Potential: Won't be surprise hit like "Planes" but will get off the ground.



July 25


Director: Brett Ratner

Cast: Dwayne Johnson, John Hurt

Story: Hercules faces more challenges after his 12 labors.

Potential: Even Johnson can't muscle this to a big win.

"Step Up All In"

Director: Trish Sie

Cast: Alyson Stoner, Briana Evigan

Story: All-star dancers come together in Vegas.

Potential: Will be out of step with big summer hits.



Aug. 1

"Guardians of the Galaxy"

Directors: James Gunn

Cast: Chris Pratt, Zoe Saldana

Story: Heroic misfits discover the true power of the orb.

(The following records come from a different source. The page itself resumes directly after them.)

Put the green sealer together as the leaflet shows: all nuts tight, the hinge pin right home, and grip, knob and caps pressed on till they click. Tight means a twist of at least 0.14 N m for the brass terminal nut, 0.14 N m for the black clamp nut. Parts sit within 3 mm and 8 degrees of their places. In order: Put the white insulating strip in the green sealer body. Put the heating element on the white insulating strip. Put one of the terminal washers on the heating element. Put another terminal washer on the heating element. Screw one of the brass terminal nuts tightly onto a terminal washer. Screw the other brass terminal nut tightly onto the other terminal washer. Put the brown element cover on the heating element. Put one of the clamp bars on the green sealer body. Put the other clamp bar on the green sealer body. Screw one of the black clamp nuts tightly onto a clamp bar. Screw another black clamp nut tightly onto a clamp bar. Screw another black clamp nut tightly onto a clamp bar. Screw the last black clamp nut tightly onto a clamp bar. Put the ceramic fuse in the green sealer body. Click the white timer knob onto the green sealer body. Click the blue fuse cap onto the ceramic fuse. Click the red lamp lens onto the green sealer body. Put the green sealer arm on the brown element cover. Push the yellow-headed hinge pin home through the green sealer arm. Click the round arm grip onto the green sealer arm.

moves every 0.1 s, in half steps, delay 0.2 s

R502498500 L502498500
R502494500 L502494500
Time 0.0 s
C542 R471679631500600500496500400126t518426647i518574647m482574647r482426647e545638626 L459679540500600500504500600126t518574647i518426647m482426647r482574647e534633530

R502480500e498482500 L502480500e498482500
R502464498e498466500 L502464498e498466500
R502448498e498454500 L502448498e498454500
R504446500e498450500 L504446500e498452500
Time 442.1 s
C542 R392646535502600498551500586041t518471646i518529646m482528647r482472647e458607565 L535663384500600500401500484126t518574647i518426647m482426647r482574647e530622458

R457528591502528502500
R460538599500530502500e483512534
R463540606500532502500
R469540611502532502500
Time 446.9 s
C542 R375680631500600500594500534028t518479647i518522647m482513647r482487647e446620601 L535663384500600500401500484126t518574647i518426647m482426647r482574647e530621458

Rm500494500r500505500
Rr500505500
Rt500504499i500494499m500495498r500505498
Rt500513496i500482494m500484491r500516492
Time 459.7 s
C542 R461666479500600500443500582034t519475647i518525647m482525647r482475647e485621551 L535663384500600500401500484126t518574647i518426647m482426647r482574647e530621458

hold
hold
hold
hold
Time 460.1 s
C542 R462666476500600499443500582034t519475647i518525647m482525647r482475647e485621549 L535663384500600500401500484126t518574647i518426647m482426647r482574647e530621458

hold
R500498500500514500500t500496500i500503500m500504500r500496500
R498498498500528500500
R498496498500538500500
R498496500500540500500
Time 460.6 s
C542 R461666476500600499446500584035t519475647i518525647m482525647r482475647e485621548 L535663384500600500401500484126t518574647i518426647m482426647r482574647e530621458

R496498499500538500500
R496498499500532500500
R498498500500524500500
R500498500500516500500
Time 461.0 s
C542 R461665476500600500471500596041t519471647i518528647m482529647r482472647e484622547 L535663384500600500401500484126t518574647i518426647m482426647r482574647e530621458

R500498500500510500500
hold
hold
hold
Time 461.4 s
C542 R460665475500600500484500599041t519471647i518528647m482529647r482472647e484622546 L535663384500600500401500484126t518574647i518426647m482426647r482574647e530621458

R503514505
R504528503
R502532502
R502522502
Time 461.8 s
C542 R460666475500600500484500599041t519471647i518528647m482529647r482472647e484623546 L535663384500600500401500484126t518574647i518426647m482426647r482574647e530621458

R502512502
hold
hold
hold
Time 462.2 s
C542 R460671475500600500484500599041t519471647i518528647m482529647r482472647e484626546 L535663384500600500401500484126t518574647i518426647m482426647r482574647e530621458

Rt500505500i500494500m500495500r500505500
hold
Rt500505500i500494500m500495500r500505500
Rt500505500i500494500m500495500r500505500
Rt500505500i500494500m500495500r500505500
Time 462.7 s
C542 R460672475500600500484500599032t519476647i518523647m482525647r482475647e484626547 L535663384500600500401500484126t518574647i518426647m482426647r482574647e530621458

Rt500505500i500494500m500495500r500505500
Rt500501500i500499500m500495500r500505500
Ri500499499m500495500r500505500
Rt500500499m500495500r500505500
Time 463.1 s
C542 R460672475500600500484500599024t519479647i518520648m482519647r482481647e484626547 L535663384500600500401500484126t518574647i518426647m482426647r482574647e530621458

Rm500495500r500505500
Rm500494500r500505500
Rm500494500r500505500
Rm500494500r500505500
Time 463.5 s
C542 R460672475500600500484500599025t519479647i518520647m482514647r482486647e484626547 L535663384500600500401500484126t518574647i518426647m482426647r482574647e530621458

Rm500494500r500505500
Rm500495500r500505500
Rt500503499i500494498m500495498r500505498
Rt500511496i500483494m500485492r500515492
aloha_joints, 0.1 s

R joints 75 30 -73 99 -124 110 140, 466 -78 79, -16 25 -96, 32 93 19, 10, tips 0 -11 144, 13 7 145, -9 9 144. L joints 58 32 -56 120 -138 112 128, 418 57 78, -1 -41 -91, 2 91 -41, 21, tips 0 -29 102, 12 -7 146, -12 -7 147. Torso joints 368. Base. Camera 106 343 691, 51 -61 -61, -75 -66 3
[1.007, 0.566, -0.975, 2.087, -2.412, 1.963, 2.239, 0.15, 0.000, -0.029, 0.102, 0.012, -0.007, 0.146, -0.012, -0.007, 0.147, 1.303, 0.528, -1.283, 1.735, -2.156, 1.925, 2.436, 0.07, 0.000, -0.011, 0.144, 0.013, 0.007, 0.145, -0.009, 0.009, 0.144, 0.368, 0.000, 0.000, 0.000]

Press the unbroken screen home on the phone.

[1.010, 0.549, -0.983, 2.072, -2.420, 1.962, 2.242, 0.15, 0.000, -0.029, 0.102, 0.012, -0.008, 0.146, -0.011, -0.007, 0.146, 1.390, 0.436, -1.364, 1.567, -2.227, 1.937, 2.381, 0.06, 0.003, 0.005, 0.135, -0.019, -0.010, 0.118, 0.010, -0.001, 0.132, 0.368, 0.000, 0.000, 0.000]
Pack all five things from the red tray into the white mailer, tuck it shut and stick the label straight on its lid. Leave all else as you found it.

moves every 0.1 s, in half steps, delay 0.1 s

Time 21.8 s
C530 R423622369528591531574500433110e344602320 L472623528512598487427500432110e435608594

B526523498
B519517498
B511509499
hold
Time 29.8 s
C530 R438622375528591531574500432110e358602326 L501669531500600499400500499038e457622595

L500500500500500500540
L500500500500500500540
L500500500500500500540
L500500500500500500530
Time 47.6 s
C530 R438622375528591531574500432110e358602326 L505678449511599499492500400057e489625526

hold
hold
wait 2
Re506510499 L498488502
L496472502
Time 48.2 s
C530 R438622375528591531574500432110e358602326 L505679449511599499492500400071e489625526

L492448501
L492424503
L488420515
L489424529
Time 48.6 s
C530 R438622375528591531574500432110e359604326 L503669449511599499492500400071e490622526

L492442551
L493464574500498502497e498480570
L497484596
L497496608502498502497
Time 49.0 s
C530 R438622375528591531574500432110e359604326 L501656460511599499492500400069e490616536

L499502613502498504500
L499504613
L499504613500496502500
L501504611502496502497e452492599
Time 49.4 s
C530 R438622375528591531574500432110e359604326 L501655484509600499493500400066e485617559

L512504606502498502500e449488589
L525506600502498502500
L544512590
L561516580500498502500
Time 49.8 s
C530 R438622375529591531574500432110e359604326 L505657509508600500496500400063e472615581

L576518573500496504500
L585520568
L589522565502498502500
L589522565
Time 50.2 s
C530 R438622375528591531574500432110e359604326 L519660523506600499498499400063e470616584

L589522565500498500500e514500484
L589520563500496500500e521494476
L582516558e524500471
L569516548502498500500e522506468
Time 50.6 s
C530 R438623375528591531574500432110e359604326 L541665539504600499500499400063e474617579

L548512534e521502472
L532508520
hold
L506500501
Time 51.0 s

Potential: Biggest gamble to date by Marvel.



Aug. 8

"The Hundred Foot Journey"

Director: Lasse Hallström

Cast: Helen Mirren, Manish Dayal

Story: Competing Indian restaurants battle in the south of France.

Potential: Hard dish to sell during hot summer movie months.

"Into the Storm"

Director: Steven Quale

Cast: Richard Armitage, Sarah Wayne Callies

Story: Storm chasers face dangers to get the perfect photo.

Potential: Spins like an update of "Twister."

"Teenage Mutant Ninja Turtles"

Director: Jonathan Liebesman

Cast: Will Arnett, Megan Fox

Story: Four genetically altered turtles fight crime, eat pizza.

Potential: Cowabunga! Huge summer hit.



Aug. 15

"The Expendables 3"

Director: Patrick Hughes

Cast: Sylvester Stallone, Jason Statham

Story: Team faces former leader who became a ruthless arms dealer.

Potential: Aging quickly, still has some kick.



Aug. 22

"If I Stay"

Director: R.J. Cutler

Cast: Chloë Grace Moretz, Mireille Enos

Story: Young woman must make biggest decision of her life.

Potential: Should get bump from fans of the book.

"Sin City: A Dame To Kill For"

Director: Robert Rodriguez, Frank Miller

Cast: Mickey Rourke, Rosario Dawson

Story: Man is hunted by the only woman he ever loved.

Potential: Crowds will be small but enthusiastic.



Aug. 29


Director: Kevin Greutert

Cast: Sarah Snook, Mark Webber

Story: Woman comes face to face with a long-tormented spirit.

Potential: They don't always save the best for last.